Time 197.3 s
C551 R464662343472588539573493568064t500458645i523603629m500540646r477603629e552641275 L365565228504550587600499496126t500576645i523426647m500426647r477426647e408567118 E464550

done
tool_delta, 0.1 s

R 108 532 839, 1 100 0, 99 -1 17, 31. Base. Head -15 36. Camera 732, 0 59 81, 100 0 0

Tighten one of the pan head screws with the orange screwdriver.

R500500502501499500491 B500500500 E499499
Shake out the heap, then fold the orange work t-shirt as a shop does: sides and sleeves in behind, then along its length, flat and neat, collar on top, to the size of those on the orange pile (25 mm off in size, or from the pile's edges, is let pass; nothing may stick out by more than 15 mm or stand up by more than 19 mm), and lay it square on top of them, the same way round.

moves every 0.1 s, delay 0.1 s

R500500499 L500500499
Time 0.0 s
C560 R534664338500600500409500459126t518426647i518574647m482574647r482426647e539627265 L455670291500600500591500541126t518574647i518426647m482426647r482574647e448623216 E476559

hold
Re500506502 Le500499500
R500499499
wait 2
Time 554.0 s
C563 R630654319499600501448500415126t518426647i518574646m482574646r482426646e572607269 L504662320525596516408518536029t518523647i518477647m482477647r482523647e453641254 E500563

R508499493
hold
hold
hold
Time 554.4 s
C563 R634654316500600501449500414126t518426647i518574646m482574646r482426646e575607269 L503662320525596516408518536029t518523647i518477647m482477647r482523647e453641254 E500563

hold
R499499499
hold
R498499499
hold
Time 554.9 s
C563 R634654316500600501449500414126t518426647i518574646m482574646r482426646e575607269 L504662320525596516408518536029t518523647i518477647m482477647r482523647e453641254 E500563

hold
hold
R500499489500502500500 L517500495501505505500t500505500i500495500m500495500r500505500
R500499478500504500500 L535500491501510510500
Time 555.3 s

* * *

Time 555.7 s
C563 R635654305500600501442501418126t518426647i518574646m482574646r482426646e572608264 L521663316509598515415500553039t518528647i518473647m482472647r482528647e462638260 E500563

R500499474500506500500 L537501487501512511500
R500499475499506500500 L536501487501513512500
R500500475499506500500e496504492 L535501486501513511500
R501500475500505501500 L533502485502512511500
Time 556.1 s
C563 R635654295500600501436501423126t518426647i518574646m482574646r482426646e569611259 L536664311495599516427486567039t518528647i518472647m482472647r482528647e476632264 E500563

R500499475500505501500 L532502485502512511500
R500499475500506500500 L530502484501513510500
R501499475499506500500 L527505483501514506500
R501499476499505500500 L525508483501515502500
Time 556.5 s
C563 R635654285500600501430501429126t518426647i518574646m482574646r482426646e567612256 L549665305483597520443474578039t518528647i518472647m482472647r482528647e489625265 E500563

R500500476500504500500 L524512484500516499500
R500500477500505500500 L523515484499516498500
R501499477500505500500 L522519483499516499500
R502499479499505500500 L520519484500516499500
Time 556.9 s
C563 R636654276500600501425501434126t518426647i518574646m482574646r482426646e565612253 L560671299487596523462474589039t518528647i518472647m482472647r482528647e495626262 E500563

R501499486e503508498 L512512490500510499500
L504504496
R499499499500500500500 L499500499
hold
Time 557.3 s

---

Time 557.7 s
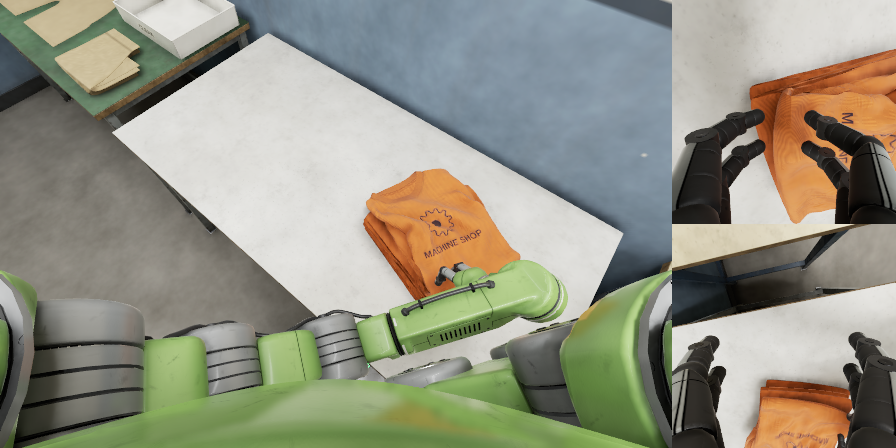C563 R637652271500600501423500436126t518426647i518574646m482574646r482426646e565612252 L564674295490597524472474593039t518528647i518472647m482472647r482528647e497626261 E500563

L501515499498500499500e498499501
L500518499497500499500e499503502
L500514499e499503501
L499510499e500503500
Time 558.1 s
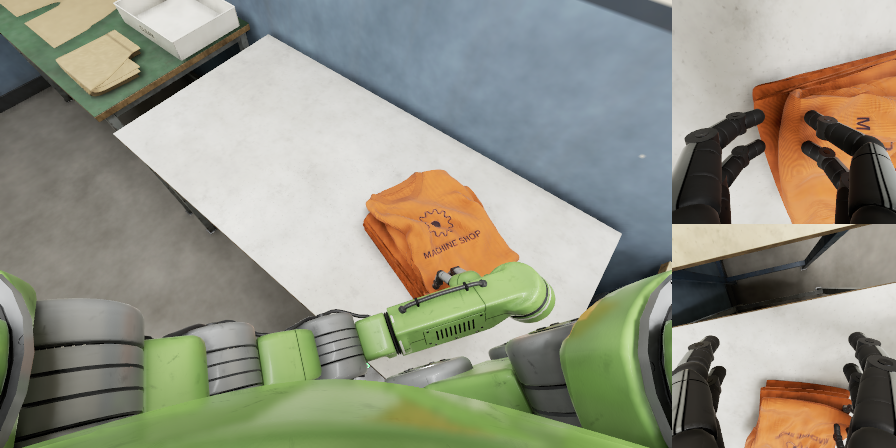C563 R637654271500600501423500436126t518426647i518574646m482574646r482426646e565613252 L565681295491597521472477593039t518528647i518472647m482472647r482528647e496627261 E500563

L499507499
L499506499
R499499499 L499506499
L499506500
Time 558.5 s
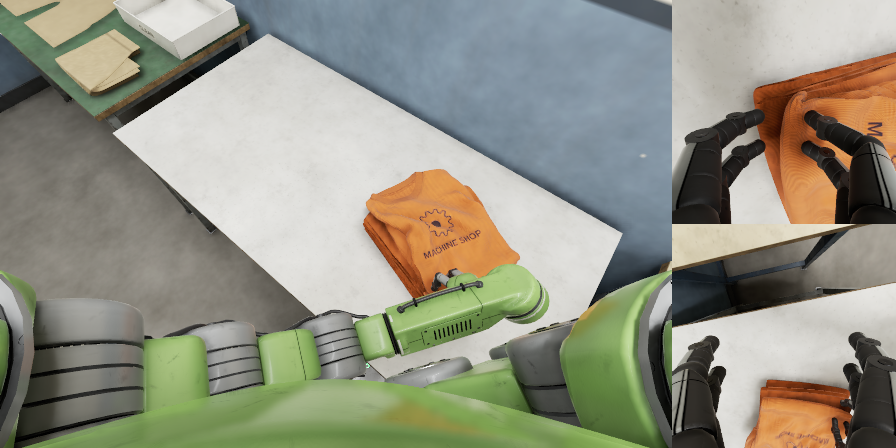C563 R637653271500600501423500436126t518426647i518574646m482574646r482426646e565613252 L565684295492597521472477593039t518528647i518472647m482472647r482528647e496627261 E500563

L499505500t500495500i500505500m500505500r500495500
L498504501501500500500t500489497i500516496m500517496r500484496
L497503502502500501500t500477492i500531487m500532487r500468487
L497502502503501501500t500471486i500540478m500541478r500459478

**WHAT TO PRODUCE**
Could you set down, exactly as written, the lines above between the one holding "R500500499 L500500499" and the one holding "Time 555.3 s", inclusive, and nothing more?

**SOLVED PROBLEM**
R500500499 L500500499
Time 0.0 s
C560 R534664338500600500409500459126t518426647i518574647m482574647r482426647e539627265 L455670291500600500591500541126t518574647i518426647m482426647r482574647e448623216 E476559

hold
Re500506502 Le500499500
R500499499
wait 2
Time 554.0 s
C563 R630654319499600501448500415126t518426647i518574646m482574646r482426646e572607269 L504662320525596516408518536029t518523647i518477647m482477647r482523647e453641254 E500563

R508499493
hold
hold
hold
Time 554.4 s
C563 R634654316500600501449500414126t518426647i518574646m482574646r482426646e575607269 L503662320525596516408518536029t518523647i518477647m482477647r482523647e453641254 E500563

hold
R499499499
hold
R498499499
hold
Time 554.9 s
C563 R634654316500600501449500414126t518426647i518574646m482574646r482426646e575607269 L504662320525596516408518536029t518523647i518477647m482477647r482523647e453641254 E500563

hold
hold
R500499489500502500500 L517500495501505505500t500505500i500495500m500495500r500505500
R500499478500504500500 L535500491501510510500
Time 555.3 s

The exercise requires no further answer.